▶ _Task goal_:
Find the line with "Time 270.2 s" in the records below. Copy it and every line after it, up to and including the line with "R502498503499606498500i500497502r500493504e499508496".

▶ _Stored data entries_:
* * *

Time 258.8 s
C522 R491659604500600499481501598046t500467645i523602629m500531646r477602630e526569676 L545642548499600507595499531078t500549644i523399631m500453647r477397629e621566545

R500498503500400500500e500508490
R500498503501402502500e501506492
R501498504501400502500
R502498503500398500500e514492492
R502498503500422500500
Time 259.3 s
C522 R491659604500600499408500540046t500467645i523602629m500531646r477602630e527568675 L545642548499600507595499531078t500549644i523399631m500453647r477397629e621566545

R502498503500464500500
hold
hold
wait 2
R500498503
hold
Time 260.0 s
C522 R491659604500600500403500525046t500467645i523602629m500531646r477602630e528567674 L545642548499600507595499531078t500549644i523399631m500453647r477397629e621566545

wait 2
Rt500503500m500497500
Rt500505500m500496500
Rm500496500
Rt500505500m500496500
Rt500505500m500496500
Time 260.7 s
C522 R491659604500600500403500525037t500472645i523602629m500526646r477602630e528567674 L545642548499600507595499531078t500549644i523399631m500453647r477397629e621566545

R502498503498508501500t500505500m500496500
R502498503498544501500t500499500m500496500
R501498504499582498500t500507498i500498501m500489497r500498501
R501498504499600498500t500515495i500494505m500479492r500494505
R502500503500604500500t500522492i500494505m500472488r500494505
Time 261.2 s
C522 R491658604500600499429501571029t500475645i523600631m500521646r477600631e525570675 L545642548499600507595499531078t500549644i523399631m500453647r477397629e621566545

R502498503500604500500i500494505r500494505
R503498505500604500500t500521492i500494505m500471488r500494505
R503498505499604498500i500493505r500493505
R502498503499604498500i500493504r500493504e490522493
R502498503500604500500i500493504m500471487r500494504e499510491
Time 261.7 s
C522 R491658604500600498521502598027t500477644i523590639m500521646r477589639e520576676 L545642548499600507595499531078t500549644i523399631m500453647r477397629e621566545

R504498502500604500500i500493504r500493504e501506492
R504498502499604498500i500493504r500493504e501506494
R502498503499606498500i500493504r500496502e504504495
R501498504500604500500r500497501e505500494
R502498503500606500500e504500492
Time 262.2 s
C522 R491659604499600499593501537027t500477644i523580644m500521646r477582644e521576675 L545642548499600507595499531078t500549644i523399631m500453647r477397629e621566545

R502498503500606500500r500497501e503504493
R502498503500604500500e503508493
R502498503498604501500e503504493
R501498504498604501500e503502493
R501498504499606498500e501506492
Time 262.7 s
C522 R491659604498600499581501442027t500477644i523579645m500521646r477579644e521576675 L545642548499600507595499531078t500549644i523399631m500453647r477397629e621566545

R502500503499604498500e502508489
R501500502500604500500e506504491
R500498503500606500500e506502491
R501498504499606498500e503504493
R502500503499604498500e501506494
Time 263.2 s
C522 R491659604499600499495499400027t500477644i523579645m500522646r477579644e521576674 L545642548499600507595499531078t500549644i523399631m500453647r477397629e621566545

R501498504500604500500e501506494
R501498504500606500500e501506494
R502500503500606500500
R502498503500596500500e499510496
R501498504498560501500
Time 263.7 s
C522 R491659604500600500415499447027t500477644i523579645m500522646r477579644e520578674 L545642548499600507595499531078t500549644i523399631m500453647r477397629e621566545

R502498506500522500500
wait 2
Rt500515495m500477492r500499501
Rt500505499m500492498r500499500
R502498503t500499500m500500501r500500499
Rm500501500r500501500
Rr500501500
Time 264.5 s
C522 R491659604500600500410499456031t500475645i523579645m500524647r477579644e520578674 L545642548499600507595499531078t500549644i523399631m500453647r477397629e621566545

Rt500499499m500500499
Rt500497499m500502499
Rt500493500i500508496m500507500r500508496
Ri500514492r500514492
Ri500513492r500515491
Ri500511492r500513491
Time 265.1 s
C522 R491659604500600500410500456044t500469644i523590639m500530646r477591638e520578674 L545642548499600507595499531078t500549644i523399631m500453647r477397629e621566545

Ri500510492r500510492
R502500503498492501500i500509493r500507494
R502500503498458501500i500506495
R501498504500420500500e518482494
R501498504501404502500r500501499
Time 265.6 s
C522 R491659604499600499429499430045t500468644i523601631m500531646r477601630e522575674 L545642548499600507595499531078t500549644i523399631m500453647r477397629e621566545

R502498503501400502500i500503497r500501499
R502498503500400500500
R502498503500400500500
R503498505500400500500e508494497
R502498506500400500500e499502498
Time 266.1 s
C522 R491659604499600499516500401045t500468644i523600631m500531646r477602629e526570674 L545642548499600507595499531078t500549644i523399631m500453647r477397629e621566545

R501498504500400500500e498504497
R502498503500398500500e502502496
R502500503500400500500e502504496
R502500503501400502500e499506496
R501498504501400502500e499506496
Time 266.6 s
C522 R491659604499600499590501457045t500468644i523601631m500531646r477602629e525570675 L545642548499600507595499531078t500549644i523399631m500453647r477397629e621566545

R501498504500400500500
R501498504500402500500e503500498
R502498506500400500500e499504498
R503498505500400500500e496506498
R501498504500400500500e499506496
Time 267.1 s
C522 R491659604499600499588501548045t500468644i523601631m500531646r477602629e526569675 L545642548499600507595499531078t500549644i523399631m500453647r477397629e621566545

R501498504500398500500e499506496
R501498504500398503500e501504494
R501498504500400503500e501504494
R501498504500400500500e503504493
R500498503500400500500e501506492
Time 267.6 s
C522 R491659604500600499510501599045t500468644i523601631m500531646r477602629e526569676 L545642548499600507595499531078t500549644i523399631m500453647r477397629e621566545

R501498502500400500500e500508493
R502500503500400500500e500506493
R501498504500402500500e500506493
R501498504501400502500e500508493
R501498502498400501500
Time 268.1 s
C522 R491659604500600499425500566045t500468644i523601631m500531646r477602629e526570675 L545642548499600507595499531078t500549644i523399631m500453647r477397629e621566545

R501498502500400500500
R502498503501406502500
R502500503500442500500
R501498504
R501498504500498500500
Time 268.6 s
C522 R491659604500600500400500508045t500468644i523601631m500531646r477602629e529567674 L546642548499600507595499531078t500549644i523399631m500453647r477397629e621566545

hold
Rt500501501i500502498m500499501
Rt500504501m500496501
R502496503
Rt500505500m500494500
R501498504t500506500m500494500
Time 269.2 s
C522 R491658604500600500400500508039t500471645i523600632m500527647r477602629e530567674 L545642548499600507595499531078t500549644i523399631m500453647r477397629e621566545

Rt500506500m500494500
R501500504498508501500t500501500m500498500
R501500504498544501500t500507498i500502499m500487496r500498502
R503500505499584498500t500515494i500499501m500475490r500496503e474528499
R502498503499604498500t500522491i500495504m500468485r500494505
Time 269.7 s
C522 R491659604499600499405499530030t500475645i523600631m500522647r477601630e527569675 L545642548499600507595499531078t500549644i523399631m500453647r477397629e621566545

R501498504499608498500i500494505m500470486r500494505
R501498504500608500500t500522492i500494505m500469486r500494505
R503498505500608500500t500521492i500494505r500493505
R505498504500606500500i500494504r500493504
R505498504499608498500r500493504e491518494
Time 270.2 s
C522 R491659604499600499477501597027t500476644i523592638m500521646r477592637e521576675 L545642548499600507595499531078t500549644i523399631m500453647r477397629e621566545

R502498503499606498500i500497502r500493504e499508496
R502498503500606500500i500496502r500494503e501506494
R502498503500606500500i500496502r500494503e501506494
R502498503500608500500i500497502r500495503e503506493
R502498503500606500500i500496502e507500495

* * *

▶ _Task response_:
Time 270.2 s
C522 R491659604499600499477501597027t500476644i523592638m500521646r477592637e521576675 L545642548499600507595499531078t500549644i523399631m500453647r477397629e621566545

R502498503499606498500i500497502r500493504e499508496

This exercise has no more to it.